Церковь, о которой идет речь, была католической, принадлежала какому-то ордену и была довольно известна своими оперными концертами. Туда мы и отправились.
У дверей висело объявление о том, что в этот день состоится скрипичный концерт синьора такого-то; а рядом — многословная болтовня о каких-то приютах святой Пелагеи, в чью пользу намечался сбор пожертвований.
Мы вошли во время вечерни. Ее сопровождали однотонные распевы вкупе с органом. Мало разбираясь в происходящем, я подумала, что мы опоздали на концерт и что знаменитый синьор доигрывает «Романс» для скрипки Сибрандта ван ден Вельдена. Однако дочь, разбирающаяся в таких вещах куда лучше (я всегда подозревала ее в симпатиях к католицизму, против чего, правда, совсем не возражаю), произнесла:
— Подождите, мама, мы пришли слишком рано, нам надо бы придти попозже.

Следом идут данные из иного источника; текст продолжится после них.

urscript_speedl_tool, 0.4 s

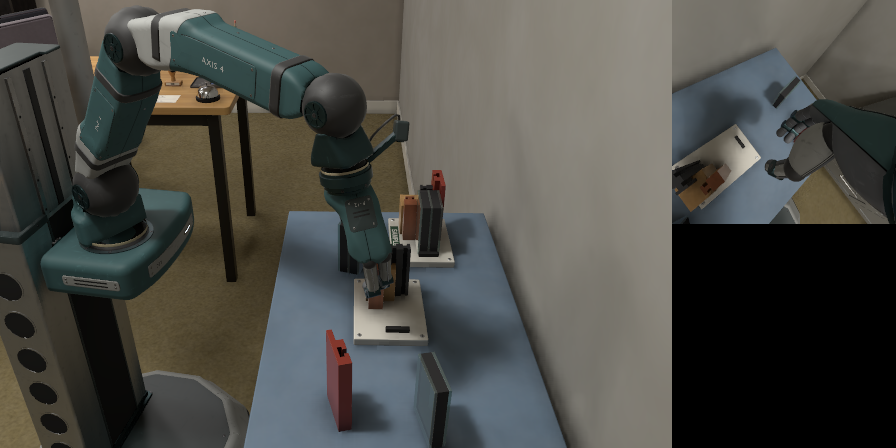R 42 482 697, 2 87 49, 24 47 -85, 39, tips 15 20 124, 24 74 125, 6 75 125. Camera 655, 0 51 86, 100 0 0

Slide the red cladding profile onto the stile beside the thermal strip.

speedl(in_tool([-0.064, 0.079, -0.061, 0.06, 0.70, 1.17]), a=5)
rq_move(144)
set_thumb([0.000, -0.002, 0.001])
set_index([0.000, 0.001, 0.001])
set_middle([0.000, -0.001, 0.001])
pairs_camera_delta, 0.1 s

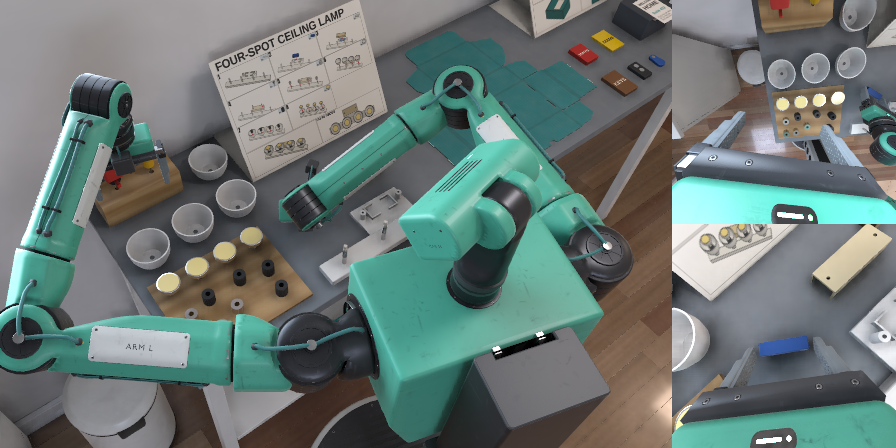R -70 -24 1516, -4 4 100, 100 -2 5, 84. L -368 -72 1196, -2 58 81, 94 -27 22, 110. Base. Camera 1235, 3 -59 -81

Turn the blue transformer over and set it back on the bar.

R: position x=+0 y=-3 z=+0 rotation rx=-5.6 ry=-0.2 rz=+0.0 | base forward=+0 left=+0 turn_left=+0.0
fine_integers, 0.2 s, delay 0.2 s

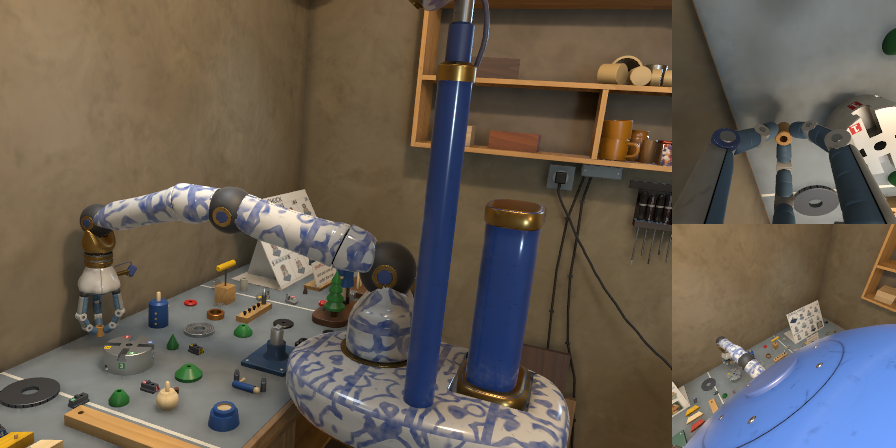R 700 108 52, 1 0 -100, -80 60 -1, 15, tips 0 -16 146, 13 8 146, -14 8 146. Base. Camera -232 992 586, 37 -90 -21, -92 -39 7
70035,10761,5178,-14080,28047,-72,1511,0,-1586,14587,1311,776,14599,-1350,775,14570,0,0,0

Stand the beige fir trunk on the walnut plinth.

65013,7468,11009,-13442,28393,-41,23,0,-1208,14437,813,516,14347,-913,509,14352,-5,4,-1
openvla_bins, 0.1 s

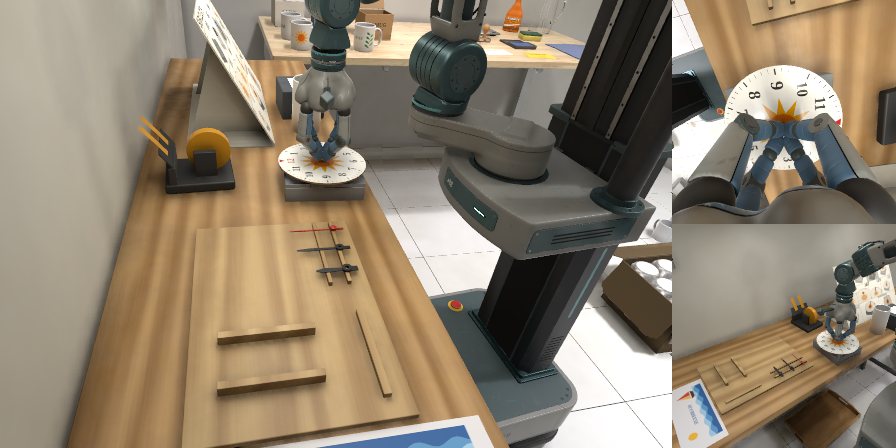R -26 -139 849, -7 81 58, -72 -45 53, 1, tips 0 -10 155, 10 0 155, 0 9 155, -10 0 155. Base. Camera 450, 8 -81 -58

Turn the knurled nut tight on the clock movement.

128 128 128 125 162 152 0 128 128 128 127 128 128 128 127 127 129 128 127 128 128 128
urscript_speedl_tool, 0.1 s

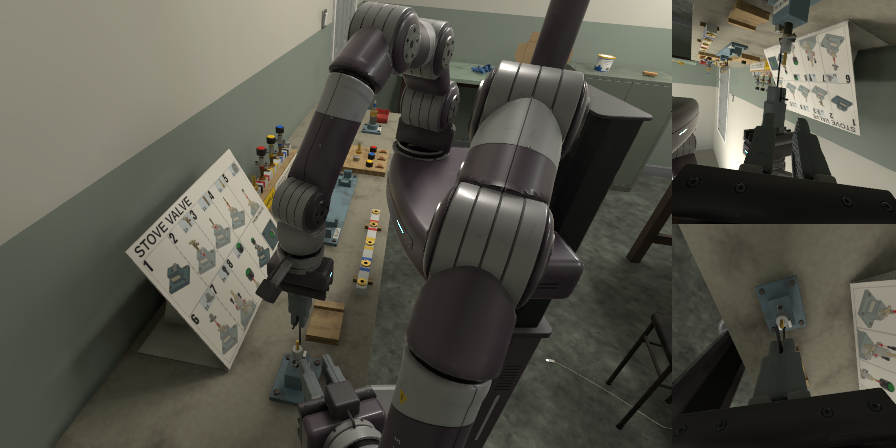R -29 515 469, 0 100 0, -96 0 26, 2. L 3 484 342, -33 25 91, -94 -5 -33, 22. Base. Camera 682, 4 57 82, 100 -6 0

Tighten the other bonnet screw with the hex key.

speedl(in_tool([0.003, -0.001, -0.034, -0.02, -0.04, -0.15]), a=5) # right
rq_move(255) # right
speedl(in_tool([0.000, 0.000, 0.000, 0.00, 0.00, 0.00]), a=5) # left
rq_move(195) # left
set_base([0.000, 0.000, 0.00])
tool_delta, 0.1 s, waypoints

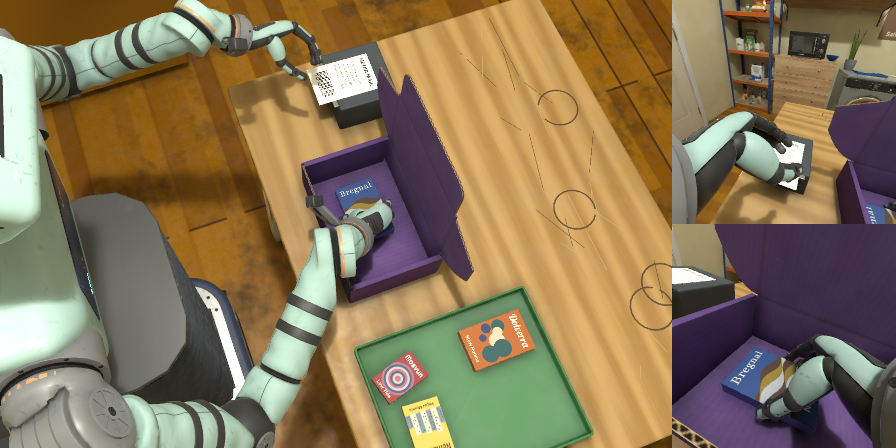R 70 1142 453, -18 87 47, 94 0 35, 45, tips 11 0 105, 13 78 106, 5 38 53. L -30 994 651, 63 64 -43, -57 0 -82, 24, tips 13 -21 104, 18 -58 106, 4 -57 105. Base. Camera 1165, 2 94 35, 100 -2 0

После окончания вечерни и ектеньи, на удивление монотонной, на кафедру взошел монах и начал проповедь на тему: «Не судите, да не судимы будете». Он говорил от имени приютов святой Пелагеи; по крайней мере, его проповедь в основном была посвящена им. Голос его пробудил во мне какие-то воспоминания. Я где-то уже слышала его, хотя тон был иным.
Ну разве могло такое произойти? Это исхудавшее аскетическое лицо — Альфред Этенри! Чем дольше я всматривалась в него, тем больше убеждалась в своей догадке. Те же четкие, оригинальные черты. Я терялась в сомнениях до тех пор, пока он не заговорил о современной научной мысли, и на лице его появилась та самая циничная усмешка, что вызывала во мне такую неприязнь несколько лет назад. После проповеди, в качестве интерлюдии перед благословением — как подробно объяснила мне дочь, — монахини ордена святой Пелагеи в своих длинных, подбитых красным одеждах, которые так им шли, вынесли тарелки для сбора пожертвований. Их передавали от одного места к другому с небольшим опозданием; я этого не замечала; мое внимание было всецело поглощено «Романсом» для скрипки Сибрандта ван ден Вельдена. Монахиня, подставившая мне тарелку, заметно волновалась. Рука ее дрожала. Кладя в тарелку монету, я подняла глаза к ее лицу и — передо мной стояла Маргарет!
После был впечатляющий обряд благословения, потом священник прочитал несколько молитв по-английски, и последними его словами были:
«И души усопших по милосердию Твоему да почивают в мире».